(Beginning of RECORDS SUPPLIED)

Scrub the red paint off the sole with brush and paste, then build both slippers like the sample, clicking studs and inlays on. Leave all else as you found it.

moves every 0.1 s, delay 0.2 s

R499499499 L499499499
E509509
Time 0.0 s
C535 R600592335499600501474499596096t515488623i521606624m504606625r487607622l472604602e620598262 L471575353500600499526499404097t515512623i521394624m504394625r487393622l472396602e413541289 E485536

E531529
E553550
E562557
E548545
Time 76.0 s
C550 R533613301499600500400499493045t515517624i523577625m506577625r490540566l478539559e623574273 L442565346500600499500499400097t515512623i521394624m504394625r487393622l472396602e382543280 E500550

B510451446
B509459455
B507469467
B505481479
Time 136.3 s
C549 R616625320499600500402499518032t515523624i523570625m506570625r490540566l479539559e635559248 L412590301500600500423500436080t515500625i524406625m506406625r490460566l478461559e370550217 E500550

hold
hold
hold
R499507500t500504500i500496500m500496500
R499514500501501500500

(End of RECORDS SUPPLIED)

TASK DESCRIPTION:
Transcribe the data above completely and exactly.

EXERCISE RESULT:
Scrub the red paint off the sole with brush and paste, then build both slippers like the sample, clicking studs and inlays on. Leave all else as you found it.

moves every 0.1 s, delay 0.2 s

R499499499 L499499499
E509509
Time 0.0 s
C535 R600592335499600501474499596096t515488623i521606624m504606625r487607622l472604602e620598262 L471575353500600499526499404097t515512623i521394624m504394625r487393622l472396602e413541289 E485536

E531529
E553550
E562557
E548545
Time 76.0 s
C550 R533613301499600500400499493045t515517624i523577625m506577625r490540566l478539559e623574273 L442565346500600499500499400097t515512623i521394624m504394625r487393622l472396602e382543280 E500550

B510451446
B509459455
B507469467
B505481479
Time 136.3 s
C549 R616625320499600500402499518032t515523624i523570625m506570625r490540566l479539559e635559248 L412590301500600500423500436080t515500625i524406625m506406625r490460566l478461559e370550217 E500550

hold
hold
hold
R499507500t500504500i500496500m500496500
R499514500501501500500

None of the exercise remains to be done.